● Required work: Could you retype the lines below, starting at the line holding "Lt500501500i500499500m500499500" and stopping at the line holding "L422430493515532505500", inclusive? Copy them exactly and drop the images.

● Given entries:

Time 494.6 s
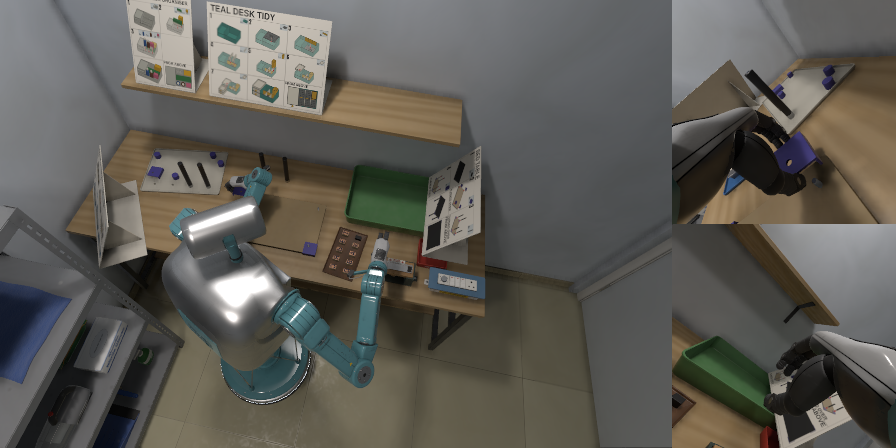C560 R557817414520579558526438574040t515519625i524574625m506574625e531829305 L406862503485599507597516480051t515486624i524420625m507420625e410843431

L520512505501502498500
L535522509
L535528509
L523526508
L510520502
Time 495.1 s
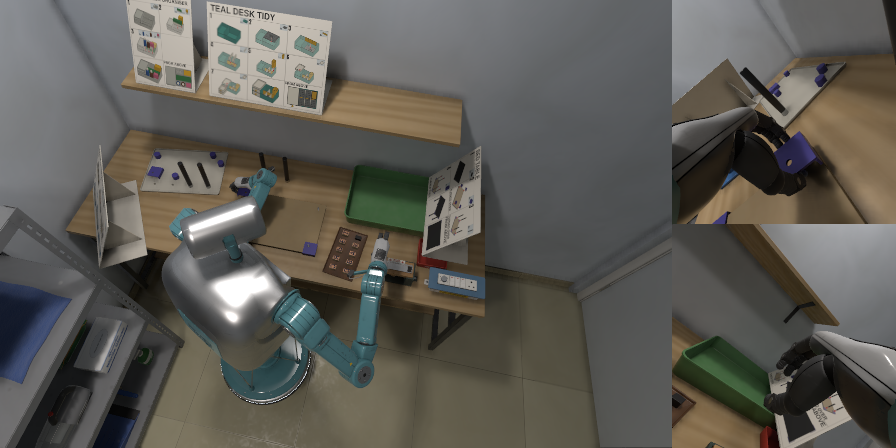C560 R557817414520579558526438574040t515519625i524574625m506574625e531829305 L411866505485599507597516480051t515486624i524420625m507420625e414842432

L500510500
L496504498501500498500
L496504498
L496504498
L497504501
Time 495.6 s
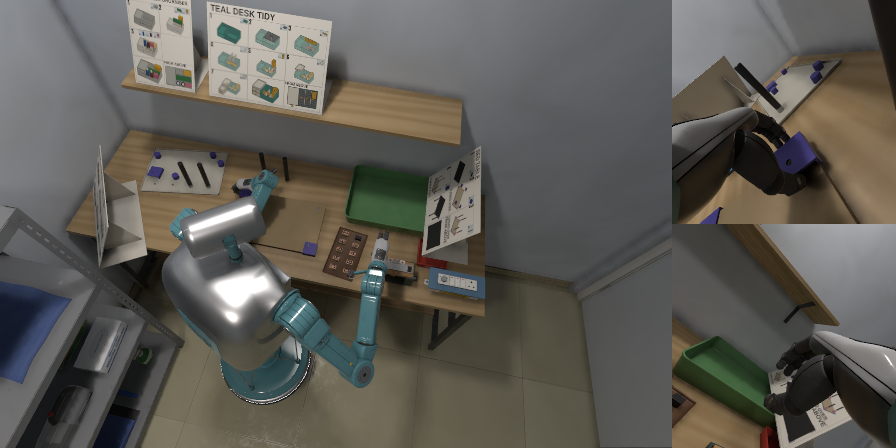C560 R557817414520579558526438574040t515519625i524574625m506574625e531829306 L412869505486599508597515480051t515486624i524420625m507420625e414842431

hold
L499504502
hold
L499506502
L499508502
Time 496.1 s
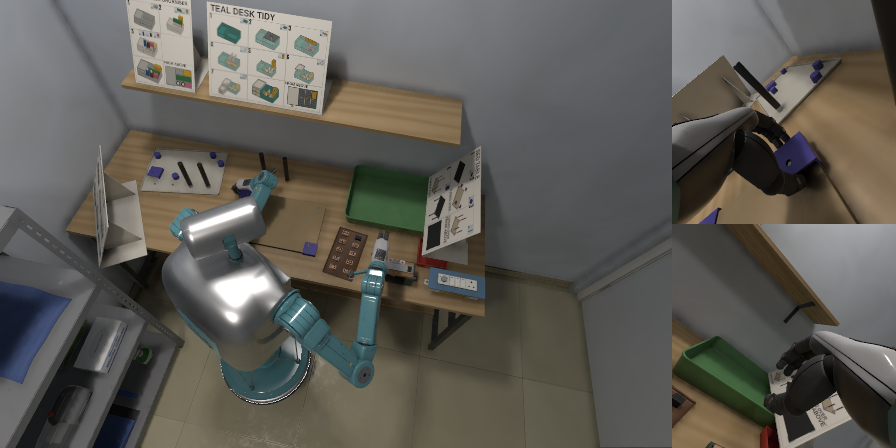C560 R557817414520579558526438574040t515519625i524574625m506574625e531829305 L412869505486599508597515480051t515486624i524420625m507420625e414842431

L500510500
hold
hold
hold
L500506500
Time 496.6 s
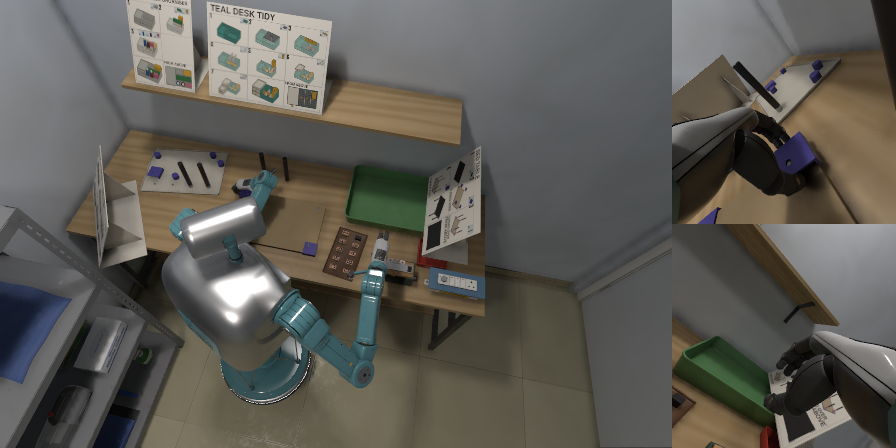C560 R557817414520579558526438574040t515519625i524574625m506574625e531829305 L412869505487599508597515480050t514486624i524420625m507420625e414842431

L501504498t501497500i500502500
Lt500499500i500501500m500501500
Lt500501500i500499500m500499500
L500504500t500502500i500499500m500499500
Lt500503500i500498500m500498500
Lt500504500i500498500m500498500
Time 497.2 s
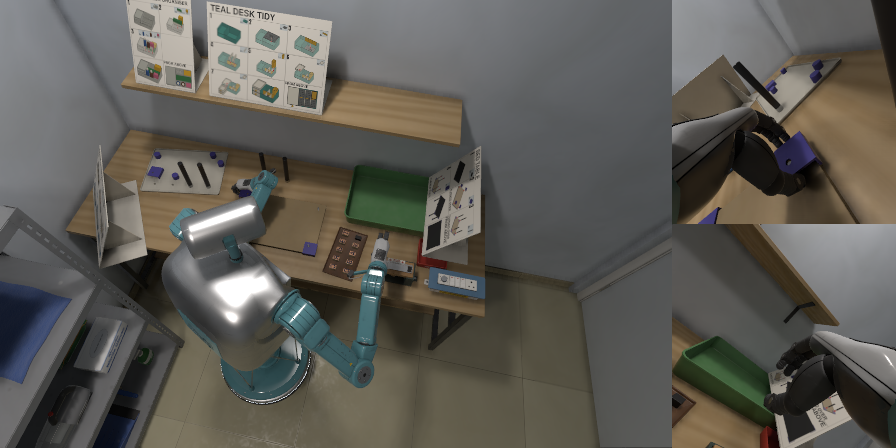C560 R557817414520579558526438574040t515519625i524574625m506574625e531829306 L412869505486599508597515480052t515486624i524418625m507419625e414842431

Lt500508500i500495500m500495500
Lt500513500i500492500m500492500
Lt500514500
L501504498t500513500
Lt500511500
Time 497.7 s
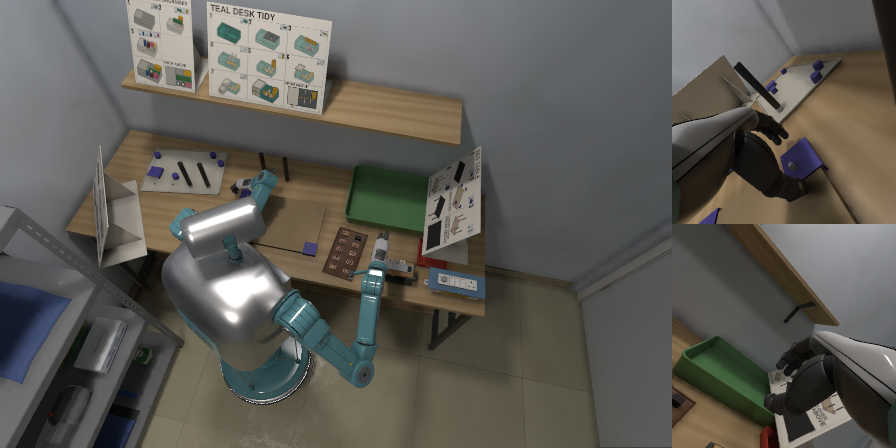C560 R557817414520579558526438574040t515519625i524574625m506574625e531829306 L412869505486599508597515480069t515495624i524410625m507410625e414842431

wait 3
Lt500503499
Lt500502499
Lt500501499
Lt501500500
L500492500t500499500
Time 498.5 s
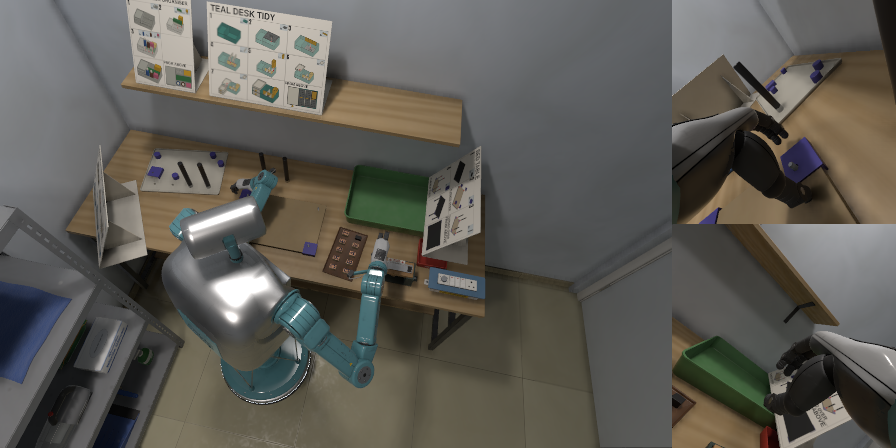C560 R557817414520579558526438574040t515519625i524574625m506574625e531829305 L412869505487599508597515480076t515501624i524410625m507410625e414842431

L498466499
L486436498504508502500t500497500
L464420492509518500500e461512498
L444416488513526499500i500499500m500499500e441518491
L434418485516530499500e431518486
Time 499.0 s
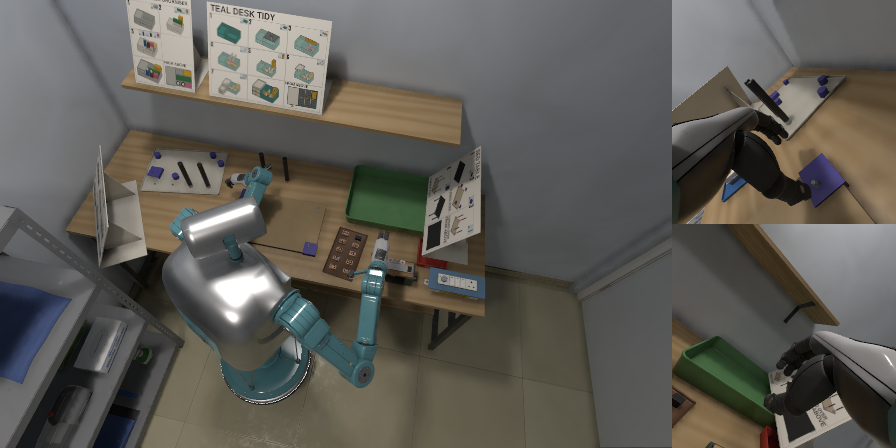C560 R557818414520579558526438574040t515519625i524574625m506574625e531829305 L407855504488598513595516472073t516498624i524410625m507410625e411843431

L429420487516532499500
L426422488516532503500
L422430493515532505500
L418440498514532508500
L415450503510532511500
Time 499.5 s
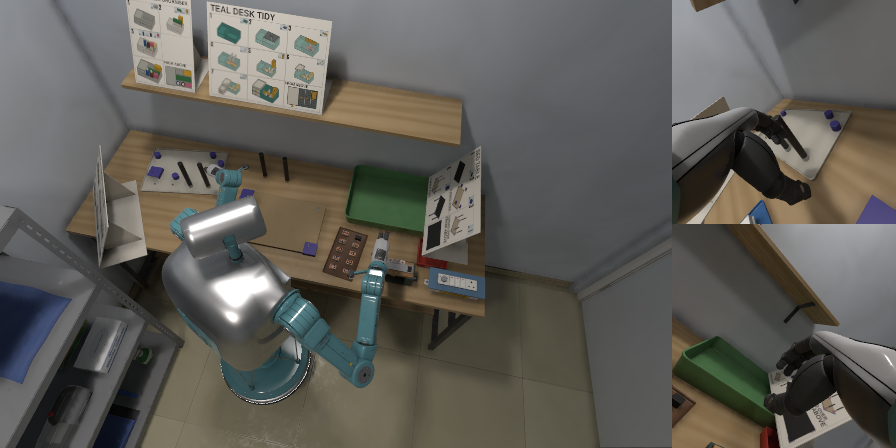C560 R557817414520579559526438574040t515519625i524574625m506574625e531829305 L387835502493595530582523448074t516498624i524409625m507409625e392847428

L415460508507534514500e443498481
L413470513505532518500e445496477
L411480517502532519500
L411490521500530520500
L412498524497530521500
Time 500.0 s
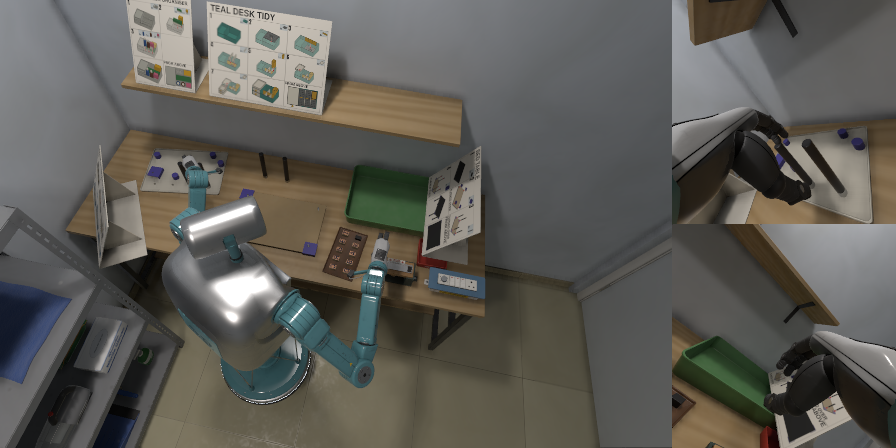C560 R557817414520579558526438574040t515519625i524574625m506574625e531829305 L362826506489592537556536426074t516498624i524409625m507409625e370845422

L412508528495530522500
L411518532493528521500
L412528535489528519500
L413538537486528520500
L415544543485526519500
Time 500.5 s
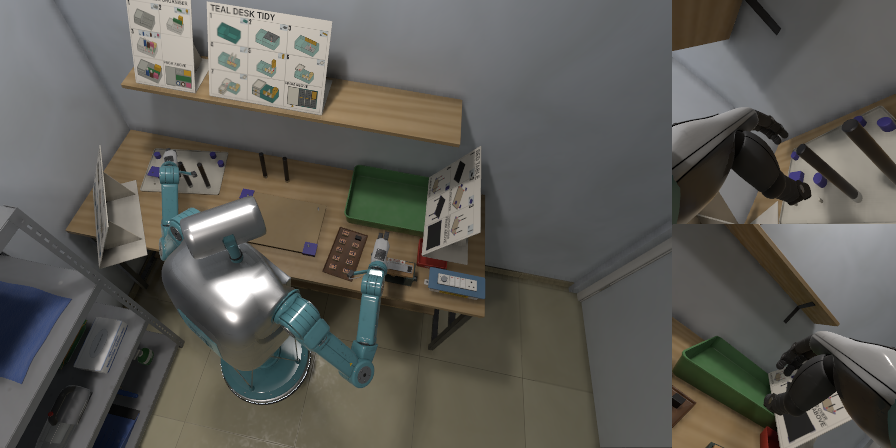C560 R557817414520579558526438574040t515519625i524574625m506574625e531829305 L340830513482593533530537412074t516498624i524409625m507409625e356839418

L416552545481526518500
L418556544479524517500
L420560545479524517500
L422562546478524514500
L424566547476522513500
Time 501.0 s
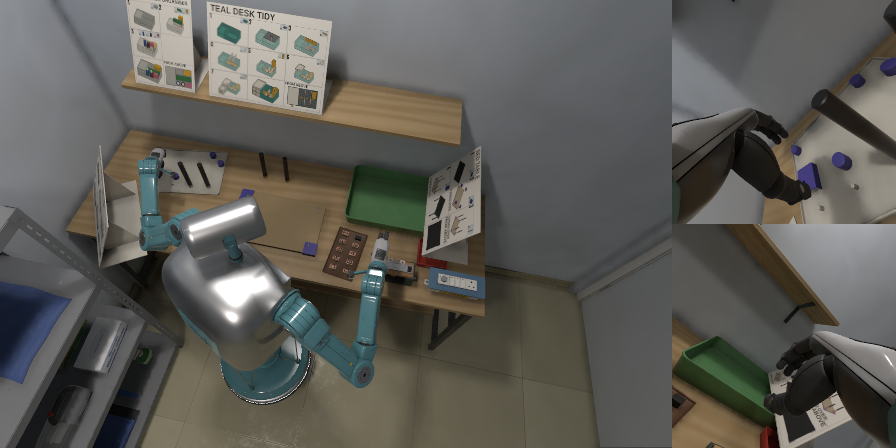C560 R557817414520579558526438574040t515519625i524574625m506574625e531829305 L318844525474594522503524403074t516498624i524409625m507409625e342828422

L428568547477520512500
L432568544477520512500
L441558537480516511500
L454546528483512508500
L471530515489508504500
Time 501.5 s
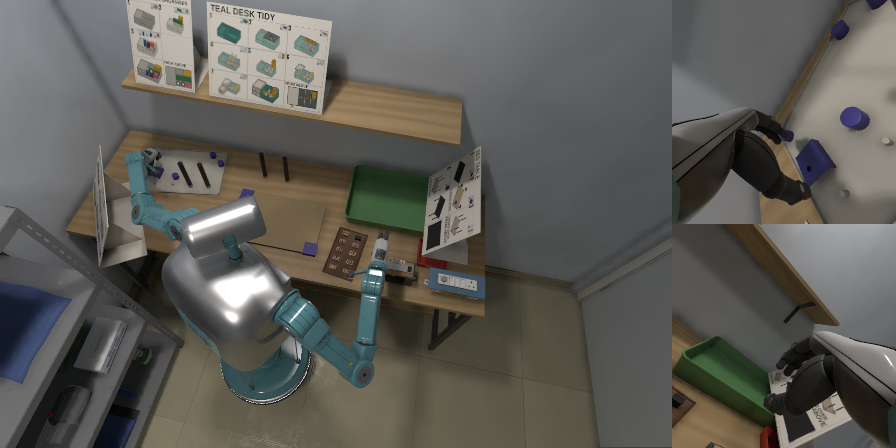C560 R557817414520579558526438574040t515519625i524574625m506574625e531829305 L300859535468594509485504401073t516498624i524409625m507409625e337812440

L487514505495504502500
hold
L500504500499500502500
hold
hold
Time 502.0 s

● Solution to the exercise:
Lt500501500i500499500m500499500
L500504500t500502500i500499500m500499500
Lt500503500i500498500m500498500
Lt500504500i500498500m500498500
Time 497.2 s
C560 R557817414520579558526438574040t515519625i524574625m506574625e531829306 L412869505486599508597515480052t515486624i524418625m507419625e414842431

Lt500508500i500495500m500495500
Lt500513500i500492500m500492500
Lt500514500
L501504498t500513500
Lt500511500
Time 497.7 s
C560 R557817414520579558526438574040t515519625i524574625m506574625e531829306 L412869505486599508597515480069t515495624i524410625m507410625e414842431

wait 3
Lt500503499
Lt500502499
Lt500501499
Lt501500500
L500492500t500499500
Time 498.5 s
C560 R557817414520579558526438574040t515519625i524574625m506574625e531829305 L412869505487599508597515480076t515501624i524410625m507410625e414842431

L498466499
L486436498504508502500t500497500
L464420492509518500500e461512498
L444416488513526499500i500499500m500499500e441518491
L434418485516530499500e431518486
Time 499.0 s
C560 R557818414520579558526438574040t515519625i524574625m506574625e531829305 L407855504488598513595516472073t516498624i524410625m507410625e411843431

L429420487516532499500
L426422488516532503500
L422430493515532505500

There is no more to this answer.